It’s difficult to imagine the quality of this kind of heat from a remove. I know I’ve gone on and on about how hot it is here, but it strikes me down each and every time I step out of an air-conditioned hotel room, restaurant, museum…

When it is 6C hotter outside one’s body than inside, it tends to make you nauseous; in an ongoing and semi-permanent fashion. The closest parallel at home is when you open the oven door and feel that whoosh of heat strike your face. Like that, but having it with you constantly. Granted, I did choose to travel here at this time of year (had some accumulated work vacation days that would otherwise disappear at the end of August), knowing full well that the temperate months are September and October. It apparently does get down to -10C in February. But I could not imagine visiting this place swarming with tourism in the temperate months, as I’ve been told it does. I mean, *I’m* a tourist so what’s my beef with other tourists?

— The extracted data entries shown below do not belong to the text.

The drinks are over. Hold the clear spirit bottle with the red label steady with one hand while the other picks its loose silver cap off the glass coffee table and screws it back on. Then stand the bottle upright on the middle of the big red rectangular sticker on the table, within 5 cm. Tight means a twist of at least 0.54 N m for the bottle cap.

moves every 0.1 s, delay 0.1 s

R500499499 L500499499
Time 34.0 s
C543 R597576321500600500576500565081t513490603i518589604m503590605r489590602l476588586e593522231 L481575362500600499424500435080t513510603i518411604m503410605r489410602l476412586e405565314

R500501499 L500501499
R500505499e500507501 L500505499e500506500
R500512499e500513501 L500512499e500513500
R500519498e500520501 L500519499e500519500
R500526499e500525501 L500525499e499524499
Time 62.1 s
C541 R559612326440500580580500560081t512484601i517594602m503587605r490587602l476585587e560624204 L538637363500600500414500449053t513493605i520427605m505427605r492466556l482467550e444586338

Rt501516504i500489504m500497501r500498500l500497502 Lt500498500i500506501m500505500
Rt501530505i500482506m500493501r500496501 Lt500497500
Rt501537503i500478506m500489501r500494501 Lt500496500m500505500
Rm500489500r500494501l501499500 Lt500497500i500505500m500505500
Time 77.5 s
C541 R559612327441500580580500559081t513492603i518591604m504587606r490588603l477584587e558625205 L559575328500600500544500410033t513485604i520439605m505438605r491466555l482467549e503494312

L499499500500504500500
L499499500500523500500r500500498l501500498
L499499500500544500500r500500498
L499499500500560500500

Mainly, it’s a lack of respect for the indigenous culture in which we fine ourselves. There are very clearly people visiting here from Germany/Italy/France/etc who read *nothing* about how to behave when here (ie dress appropriately). But this is not news to anyone who has travelled pretty much anywhere. There are always bozos who waltz around without the slightest regard for local norms – wherever they may be. It is these tourists I loathe – getting drunk, wearing beach wear, talking too loudly… We all know the type and it’s a broad spectrum of western society, sadly.

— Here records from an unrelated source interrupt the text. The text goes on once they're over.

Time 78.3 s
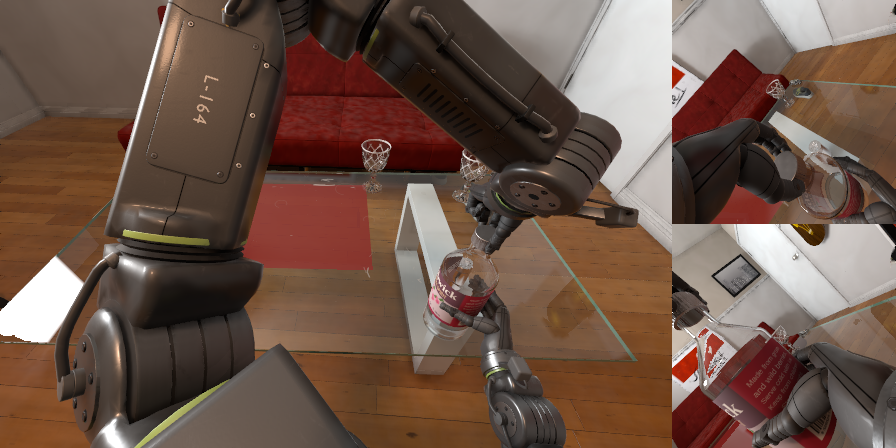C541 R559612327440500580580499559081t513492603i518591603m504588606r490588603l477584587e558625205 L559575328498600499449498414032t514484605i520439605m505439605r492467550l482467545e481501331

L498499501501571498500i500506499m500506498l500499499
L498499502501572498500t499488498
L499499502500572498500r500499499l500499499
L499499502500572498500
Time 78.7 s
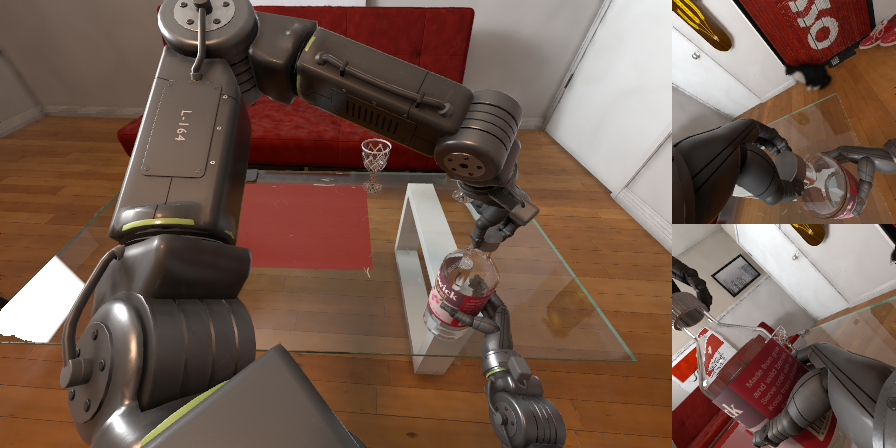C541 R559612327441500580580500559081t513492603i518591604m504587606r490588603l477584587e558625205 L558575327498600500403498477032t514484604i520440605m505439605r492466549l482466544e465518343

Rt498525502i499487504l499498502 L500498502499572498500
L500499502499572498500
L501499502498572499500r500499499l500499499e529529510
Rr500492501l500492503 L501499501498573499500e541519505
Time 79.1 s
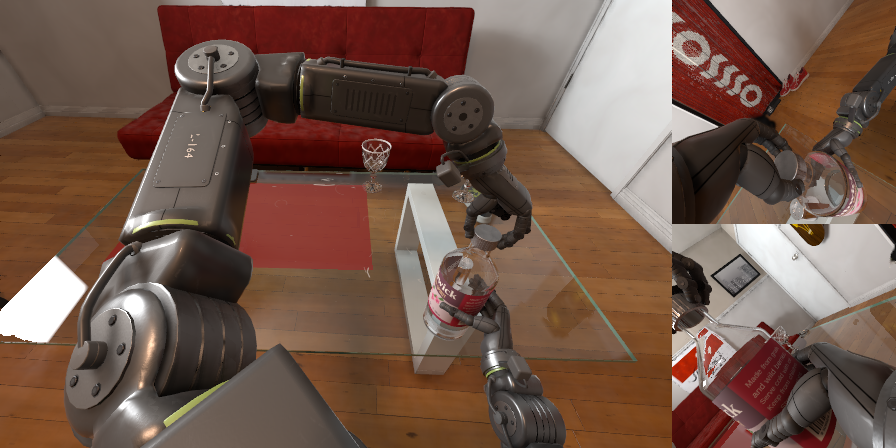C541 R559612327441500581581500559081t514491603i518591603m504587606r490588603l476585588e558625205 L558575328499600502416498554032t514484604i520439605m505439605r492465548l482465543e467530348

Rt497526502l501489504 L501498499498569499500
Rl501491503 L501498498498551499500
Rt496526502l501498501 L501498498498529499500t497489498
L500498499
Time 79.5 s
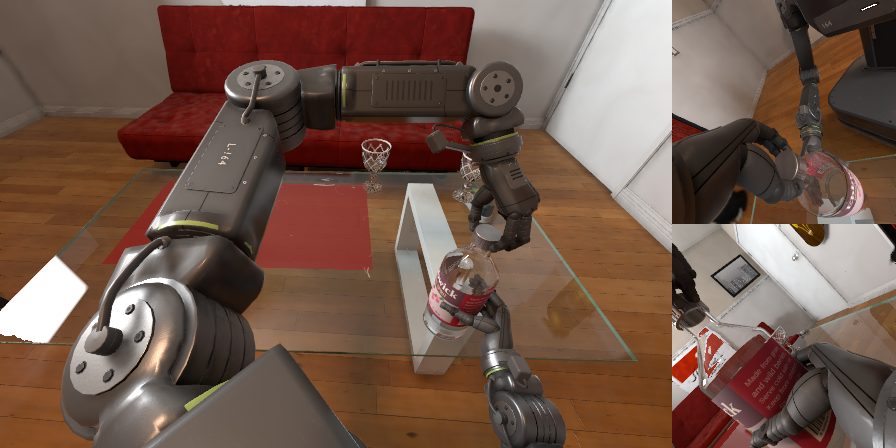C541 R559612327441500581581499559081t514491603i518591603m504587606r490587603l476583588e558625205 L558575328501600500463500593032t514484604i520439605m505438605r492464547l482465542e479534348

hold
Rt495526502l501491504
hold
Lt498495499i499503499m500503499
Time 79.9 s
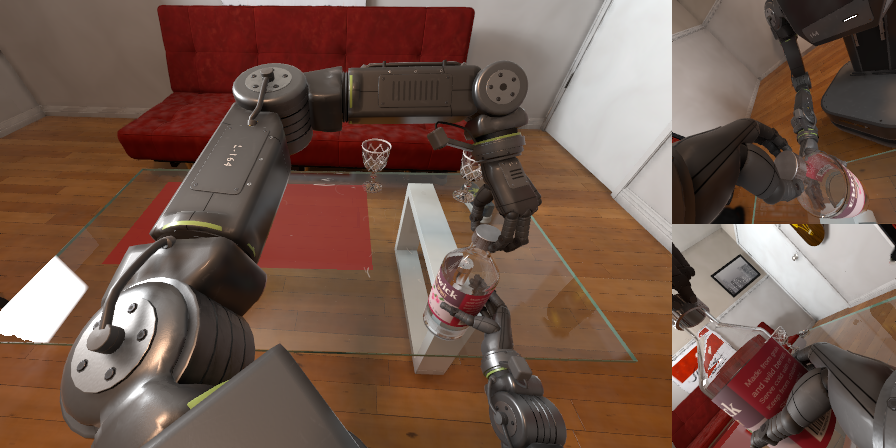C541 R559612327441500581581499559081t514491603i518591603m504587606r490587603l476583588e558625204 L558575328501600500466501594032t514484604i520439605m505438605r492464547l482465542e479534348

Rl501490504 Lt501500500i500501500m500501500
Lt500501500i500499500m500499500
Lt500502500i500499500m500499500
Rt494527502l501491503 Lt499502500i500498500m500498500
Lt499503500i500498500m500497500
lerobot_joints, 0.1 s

I had been actually dreading today. We had a lovely guide today who conducted a walking tour with us about the ‘old city’. I listened as intently as I could, but she was quite soft-spoken and I eventually gave up and left her with Harold as I wandered areas she walked us to. I was dreading the day because of the walking nature of the tour in such heat. But I put up a good fight and lasted until near the end of the tour before I said my sorries and wandered off back to the hotel where I utterly collapsed in the AC of my room.

Harold returned some time after me and we ducked out about 2 hrs later for an early dinner nearby. The last thing I felt like doing was eating *anything*, but knew I needed to get some sustenance. At the ‘Joy’ restaurant, I tucked into what has become a staple here for me: chicken salad on a plate with sparkling water. There is almost nothing here that I can consume, as a celiac. Rice is rare and seems only to be served as a pilaf in their national dish: Plov (variation on ‘pilau’?). Most meals are meat-heavy or consist of green salad ingredients – the latter being something one should avoid in hot countries as you don’t know how it was handled or washed. But the chicken salad today was awesome, topped with true shoestring potato fries. And a side dish of regular french fries today was an indulgence. I was very hungry in the end and wolfed all of it, along with a litre of sparkling water.

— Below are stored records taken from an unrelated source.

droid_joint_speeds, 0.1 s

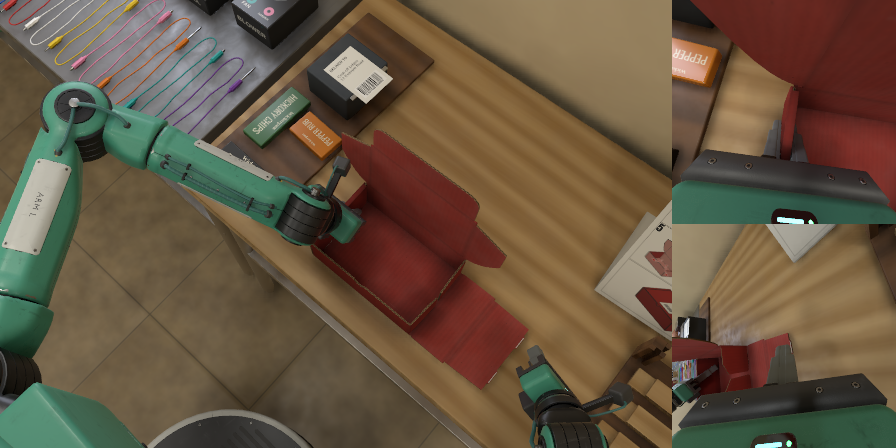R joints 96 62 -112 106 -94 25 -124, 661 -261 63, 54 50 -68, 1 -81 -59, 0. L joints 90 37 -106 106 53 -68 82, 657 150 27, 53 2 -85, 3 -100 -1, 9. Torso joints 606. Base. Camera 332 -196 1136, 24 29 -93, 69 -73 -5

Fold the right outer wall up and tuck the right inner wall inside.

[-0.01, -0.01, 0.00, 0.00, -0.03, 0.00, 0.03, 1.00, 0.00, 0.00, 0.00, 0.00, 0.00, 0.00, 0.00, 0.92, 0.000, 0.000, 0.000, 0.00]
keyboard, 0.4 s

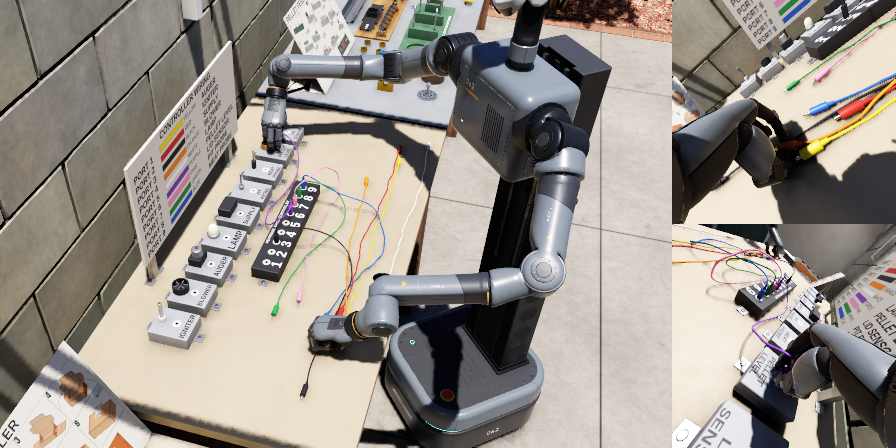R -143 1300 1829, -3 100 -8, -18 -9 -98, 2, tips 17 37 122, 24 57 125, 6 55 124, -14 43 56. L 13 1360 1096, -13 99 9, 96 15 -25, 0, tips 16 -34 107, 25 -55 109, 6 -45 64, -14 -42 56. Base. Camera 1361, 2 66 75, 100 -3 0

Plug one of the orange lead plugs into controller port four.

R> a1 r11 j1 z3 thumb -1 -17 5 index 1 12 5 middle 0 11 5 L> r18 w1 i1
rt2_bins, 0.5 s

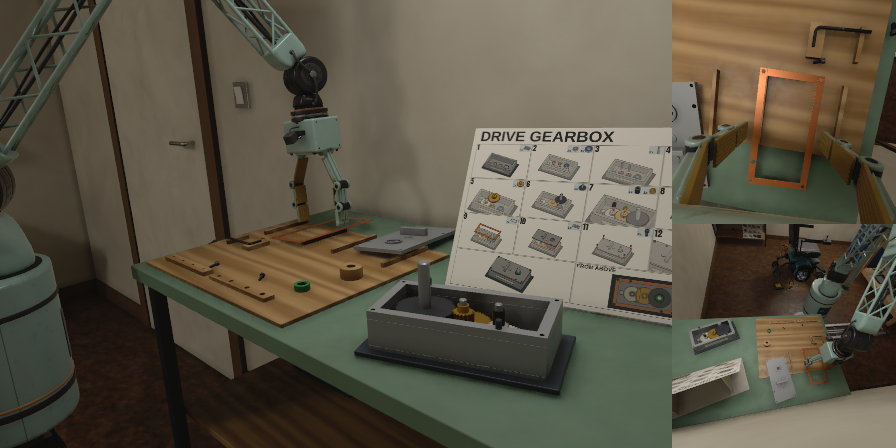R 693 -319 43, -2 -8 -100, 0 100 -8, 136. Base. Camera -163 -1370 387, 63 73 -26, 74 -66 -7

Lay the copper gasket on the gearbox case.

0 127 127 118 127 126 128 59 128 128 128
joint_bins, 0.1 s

As a result of being mildly-heat stroked all day, much of what passed before me was a blur and I could not hear our guide’s monologue anyway. So, here are a string of photos from today in no particular order and without much to say about each as I often had no idea what I was looking at.

This one’s worth a mention. Apparently, Genghiz Khan stood before this tower and refused to raize it the way he had everything else in the city, declaring it’s outstanding beauty. It’s not every day you gaze at something Genghiz Khan also gazed at. Infidels, long after Gengiz’ time were thrown from the top of this tower, including some early English explorers.

The Russians tried to knock it down with cannon fire in the mid 19thC, but were unsuccessful. You can see the cannon hits today as repaired spots on the column.